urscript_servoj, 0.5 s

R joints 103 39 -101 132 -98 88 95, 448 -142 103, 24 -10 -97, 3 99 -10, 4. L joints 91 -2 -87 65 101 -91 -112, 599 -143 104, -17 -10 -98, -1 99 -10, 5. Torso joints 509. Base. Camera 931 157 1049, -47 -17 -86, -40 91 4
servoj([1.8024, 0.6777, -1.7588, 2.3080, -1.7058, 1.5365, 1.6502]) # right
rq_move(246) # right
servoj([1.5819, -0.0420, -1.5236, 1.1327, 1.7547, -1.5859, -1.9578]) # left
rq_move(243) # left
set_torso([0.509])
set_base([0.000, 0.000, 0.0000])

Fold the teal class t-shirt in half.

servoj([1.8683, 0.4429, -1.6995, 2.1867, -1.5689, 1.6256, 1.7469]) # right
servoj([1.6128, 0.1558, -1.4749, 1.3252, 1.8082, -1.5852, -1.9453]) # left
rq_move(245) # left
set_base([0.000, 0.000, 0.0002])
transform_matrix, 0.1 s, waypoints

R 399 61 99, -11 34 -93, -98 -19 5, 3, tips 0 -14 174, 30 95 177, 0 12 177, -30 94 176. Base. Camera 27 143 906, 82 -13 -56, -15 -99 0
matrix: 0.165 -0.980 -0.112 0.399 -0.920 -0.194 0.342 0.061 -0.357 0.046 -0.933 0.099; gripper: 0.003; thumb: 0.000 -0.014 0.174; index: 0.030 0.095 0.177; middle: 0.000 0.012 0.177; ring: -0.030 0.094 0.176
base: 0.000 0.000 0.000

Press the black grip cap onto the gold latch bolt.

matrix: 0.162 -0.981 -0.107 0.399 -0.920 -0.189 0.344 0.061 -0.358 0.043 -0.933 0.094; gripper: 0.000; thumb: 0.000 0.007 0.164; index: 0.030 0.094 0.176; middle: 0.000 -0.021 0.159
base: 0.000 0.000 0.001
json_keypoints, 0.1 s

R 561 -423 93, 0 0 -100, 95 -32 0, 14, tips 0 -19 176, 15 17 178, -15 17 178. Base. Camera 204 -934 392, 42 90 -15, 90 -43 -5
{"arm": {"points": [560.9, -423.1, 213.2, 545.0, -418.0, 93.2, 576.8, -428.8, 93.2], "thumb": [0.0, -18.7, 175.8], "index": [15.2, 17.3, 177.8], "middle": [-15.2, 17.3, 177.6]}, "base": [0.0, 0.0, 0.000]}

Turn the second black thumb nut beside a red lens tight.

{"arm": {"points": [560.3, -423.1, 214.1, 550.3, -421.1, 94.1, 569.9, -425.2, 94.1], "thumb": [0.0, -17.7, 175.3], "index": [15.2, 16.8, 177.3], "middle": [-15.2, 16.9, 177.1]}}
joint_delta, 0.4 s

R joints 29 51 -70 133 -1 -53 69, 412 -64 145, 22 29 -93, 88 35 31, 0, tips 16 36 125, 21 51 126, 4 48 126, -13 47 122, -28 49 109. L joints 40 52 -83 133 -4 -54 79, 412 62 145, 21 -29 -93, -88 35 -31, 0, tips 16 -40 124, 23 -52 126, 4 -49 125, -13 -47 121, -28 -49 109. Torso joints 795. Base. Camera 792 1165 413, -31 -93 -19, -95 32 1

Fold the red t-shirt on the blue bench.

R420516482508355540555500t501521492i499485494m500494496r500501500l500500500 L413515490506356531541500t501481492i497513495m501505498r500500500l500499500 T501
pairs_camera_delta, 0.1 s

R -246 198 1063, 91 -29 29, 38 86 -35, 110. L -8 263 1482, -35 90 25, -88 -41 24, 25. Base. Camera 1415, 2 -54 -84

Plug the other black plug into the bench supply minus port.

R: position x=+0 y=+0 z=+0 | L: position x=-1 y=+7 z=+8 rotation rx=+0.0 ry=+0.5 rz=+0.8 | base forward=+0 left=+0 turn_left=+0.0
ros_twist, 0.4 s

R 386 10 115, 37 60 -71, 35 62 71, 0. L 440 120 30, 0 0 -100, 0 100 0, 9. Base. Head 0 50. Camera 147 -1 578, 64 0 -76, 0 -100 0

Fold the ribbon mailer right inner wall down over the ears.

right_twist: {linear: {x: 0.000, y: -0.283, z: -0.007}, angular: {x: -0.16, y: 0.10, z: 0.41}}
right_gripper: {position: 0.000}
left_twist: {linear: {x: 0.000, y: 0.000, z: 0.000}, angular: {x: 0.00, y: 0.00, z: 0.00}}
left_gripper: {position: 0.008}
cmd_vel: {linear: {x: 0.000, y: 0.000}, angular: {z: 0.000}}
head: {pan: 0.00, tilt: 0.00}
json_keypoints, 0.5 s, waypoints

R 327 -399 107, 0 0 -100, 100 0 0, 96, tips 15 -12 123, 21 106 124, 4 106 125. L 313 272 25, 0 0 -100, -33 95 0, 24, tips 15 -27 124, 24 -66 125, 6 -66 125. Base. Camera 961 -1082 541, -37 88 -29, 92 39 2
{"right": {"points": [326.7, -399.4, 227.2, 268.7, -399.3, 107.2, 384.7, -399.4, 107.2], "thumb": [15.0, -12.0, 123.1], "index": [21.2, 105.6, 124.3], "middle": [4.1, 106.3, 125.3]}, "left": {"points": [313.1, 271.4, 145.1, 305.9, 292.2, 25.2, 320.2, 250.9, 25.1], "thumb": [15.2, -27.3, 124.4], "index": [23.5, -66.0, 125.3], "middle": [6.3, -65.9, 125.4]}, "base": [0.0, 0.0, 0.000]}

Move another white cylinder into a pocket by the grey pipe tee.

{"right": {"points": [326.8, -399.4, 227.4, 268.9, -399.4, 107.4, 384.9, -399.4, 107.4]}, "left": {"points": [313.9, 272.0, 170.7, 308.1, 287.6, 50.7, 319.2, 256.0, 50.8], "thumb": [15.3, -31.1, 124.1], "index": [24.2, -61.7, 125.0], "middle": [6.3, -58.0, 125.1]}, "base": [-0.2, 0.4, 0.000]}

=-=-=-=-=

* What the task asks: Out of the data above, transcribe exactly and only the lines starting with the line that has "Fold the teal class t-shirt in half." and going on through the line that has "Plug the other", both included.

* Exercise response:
Fold the teal class t-shirt in half.

servoj([1.8683, 0.4429, -1.6995, 2.1867, -1.5689, 1.6256, 1.7469]) # right
servoj([1.6128, 0.1558, -1.4749, 1.3252, 1.8082, -1.5852, -1.9453]) # left
rq_move(245) # left
set_base([0.000, 0.000, 0.0002])
transform_matrix, 0.1 s, waypoints

R 399 61 99, -11 34 -93, -98 -19 5, 3, tips 0 -14 174, 30 95 177, 0 12 177, -30 94 176. Base. Camera 27 143 906, 82 -13 -56, -15 -99 0
matrix: 0.165 -0.980 -0.112 0.399 -0.920 -0.194 0.342 0.061 -0.357 0.046 -0.933 0.099; gripper: 0.003; thumb: 0.000 -0.014 0.174; index: 0.030 0.095 0.177; middle: 0.000 0.012 0.177; ring: -0.030 0.094 0.176
base: 0.000 0.000 0.000

Press the black grip cap onto the gold latch bolt.

matrix: 0.162 -0.981 -0.107 0.399 -0.920 -0.189 0.344 0.061 -0.358 0.043 -0.933 0.094; gripper: 0.000; thumb: 0.000 0.007 0.164; index: 0.030 0.094 0.176; middle: 0.000 -0.021 0.159
base: 0.000 0.000 0.001
json_keypoints, 0.1 s

R 561 -423 93, 0 0 -100, 95 -32 0, 14, tips 0 -19 176, 15 17 178, -15 17 178. Base. Camera 204 -934 392, 42 90 -15, 90 -43 -5
{"arm": {"points": [560.9, -423.1, 213.2, 545.0, -418.0, 93.2, 576.8, -428.8, 93.2], "thumb": [0.0, -18.7, 175.8], "index": [15.2, 17.3, 177.8], "middle": [-15.2, 17.3, 177.6]}, "base": [0.0, 0.0, 0.000]}

Turn the second black thumb nut beside a red lens tight.

{"arm": {"points": [560.3, -423.1, 214.1, 550.3, -421.1, 94.1, 569.9, -425.2, 94.1], "thumb": [0.0, -17.7, 175.3], "index": [15.2, 16.8, 177.3], "middle": [-15.2, 16.9, 177.1]}}
joint_delta, 0.4 s

R joints 29 51 -70 133 -1 -53 69, 412 -64 145, 22 29 -93, 88 35 31, 0, tips 16 36 125, 21 51 126, 4 48 126, -13 47 122, -28 49 109. L joints 40 52 -83 133 -4 -54 79, 412 62 145, 21 -29 -93, -88 35 -31, 0, tips 16 -40 124, 23 -52 126, 4 -49 125, -13 -47 121, -28 -49 109. Torso joints 795. Base. Camera 792 1165 413, -31 -93 -19, -95 32 1

Fold the red t-shirt on the blue bench.

R420516482508355540555500t501521492i499485494m500494496r500501500l500500500 L413515490506356531541500t501481492i497513495m501505498r500500500l500499500 T501
pairs_camera_delta, 0.1 s

R -246 198 1063, 91 -29 29, 38 86 -35, 110. L -8 263 1482, -35 90 25, -88 -41 24, 25. Base. Camera 1415, 2 -54 -84

Plug the other black plug into the bench supply minus port.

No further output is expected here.